Lula sabe perfeitamente que foi convocado para administrar a barbárie de um arremedo de sociedade nacional em franca reversão neocolonial, que tateia por um caminho sem norte, no fio da navalha entre o autoritarismo aberto e o autoritarismo velado, em busca de uma improvável institucionalização da contrarrevolução reacionária. Em seu primeiro pronunciamento após a anulação de suas penas, o ex-presidente apresentou-se como o pacificador da Nação. Pelo que disse – não guarda mágoa de ninguém – e pelo que não disse – nenhuma palavra sobre a revogação das reformas de Temer e Bolsonaro – pode-se imaginar com relativa segurança como pretende conduzir seu eventual terceiro mandato.
Depois de atenuar os estragos de Fernando Henrique Cardoso, Lula oferece à burguesia seu ainda imenso cacife eleitoral para fazer o rescaldo da destruição inaudita de Jair Bolsonaro. Enquanto sua presença for funcional aos donos da riqueza, o ex-presidente será exaltado como grande estadista injustiçado. Assim que se tornar disfuncional, será imediatamente descartado e vilipendiado. O que vale para Lula, diga-se de passagem, vale para todos.
Num contexto de absoluta falta de perspectiva em relação ao futuro, a reabilitação de Lula pode dar um alento de esperança aos que esperam que a democracia possa ser resgatada pela ação de um homem providencial, mas objetivamente não tem, nem poderia ter, o condão de afastar o espectro do autoritarismo. É impossível sair do pântano puxando-se pelo próprio cabelo. Ao padrão de acumulação de uma economia em reversão neocolonial, baseado no rebaixamento sistemático do nível tradicional de vida dos trabalhadores, na destruição das políticas públicas e na depredação acelerada do meio ambiente, corresponde necessariamente um padrão de dominação autoritário. Sem modificar o primeiro, é impossível evitar o segundo.
A volta de Lula à política nacional dá à burguesia a possibilidade de ganhar tempo, mas, enquanto perdurarem as ilusões de um sebastianismo lulista, tira dos trabalhadores qualquer possibilidade de interromper a reversão neocolonial. Qualquer que seja o próximo presidente, seu raio de manobra para restabelecer a paz social será mínimo. Nas condições de uma profunda crise sanitária, econômica e social, nacional e internacional, a polarização da luta de classes inviabiliza até mesmo um simulacro de conciliação entre o capital e o trabalho.
Antes de apostar todas as fichas numa redenção do lulismo em condições impossíveis, a esquerda socialista deveria preocupar-se em abrir novos horizontes para o enfrentamento da crise colossal que ameaça os brasileiros.

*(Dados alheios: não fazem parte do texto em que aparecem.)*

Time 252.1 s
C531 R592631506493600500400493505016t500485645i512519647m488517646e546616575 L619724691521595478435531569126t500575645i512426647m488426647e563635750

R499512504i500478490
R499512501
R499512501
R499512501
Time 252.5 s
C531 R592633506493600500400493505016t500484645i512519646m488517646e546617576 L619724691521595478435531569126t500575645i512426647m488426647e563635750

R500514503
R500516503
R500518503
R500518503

Sem disputar o futuro, não há como vencer a contrarrevolução reacionária. O ponto de partida deve ser uma leitura cuidadosa da realidade e uma crítica implacável das responsabilidades do próprio lulismo na tragédia nacional.

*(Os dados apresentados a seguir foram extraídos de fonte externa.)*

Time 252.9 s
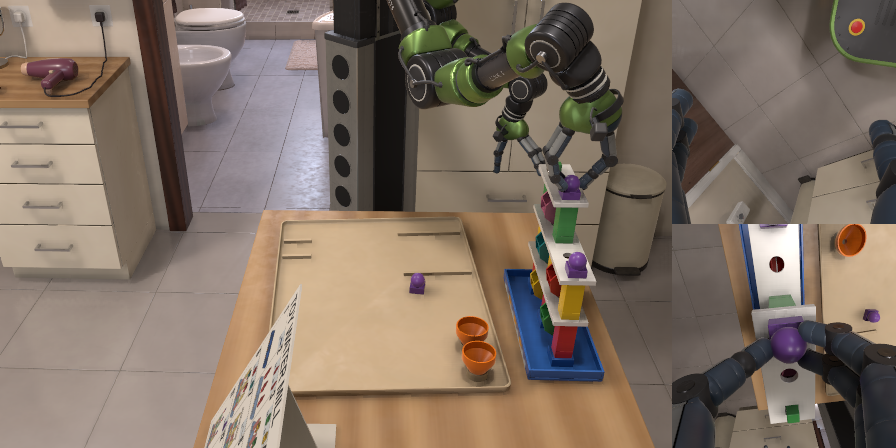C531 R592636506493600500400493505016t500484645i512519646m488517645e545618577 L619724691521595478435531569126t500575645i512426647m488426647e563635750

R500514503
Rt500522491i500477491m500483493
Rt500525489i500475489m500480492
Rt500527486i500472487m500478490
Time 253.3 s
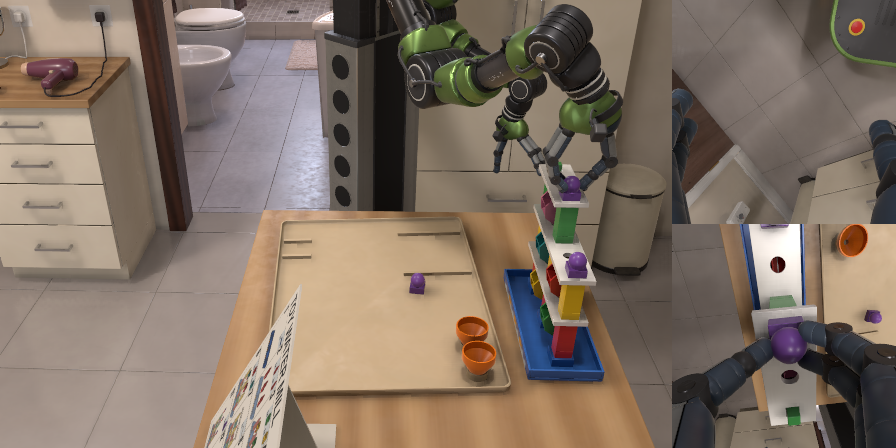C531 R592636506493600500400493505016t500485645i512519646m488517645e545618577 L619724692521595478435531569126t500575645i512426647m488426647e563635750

O único antídoto efetivo contra a escalada autoritária é a mobilização social e a entrada da classe trabalhadora em cena. Mais do que nunca, a tarefa prioritária da esquerda socialista é construir um programa político, colado nas lutas concretas dos trabalhadores, que coloque na ordem do dia a urgência de “direitos já” e sua necessária consequência: “fim dos privilégios já”. A revolução democrática, baseada na autorganização dos trabalhadores, com um horizonte socialista, é a única alternativa capaz de deter a barbárie do capital no Brasil.